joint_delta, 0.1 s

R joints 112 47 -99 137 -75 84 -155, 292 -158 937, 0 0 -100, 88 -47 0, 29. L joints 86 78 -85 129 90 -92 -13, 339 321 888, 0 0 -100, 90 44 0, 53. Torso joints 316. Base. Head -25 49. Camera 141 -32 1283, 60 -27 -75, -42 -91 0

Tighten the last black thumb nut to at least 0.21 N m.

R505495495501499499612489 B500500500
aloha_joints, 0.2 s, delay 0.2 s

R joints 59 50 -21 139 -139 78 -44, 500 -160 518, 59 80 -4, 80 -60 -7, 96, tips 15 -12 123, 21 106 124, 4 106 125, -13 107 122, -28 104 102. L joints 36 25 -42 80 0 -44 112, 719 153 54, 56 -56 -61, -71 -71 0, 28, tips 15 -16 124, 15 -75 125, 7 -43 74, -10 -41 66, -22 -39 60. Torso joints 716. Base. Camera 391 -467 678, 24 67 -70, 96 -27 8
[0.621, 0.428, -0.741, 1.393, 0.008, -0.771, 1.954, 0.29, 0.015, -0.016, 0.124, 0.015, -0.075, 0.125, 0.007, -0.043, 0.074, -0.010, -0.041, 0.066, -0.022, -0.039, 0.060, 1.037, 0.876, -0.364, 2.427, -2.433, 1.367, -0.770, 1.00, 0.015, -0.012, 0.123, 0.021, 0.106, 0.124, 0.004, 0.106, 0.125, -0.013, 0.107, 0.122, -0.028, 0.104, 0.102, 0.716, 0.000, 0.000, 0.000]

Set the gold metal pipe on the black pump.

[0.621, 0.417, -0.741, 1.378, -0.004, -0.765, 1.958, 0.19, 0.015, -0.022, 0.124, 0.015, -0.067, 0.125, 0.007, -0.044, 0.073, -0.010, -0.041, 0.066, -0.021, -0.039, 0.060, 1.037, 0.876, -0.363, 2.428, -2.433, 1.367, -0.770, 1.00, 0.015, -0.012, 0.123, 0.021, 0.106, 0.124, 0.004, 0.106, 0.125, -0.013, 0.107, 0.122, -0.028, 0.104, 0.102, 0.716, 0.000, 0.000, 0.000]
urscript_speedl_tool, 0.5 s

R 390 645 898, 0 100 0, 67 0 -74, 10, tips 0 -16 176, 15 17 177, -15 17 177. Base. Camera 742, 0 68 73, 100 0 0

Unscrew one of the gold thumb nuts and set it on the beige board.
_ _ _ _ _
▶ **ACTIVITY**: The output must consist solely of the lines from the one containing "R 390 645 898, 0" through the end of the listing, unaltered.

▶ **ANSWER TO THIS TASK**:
R 390 645 898, 0 100 0, 67 0 -74, 10, tips 0 -16 176, 15 17 177, -15 17 177. Base. Camera 742, 0 68 73, 100 0 0

Unscrew one of the gold thumb nuts and set it on the beige board.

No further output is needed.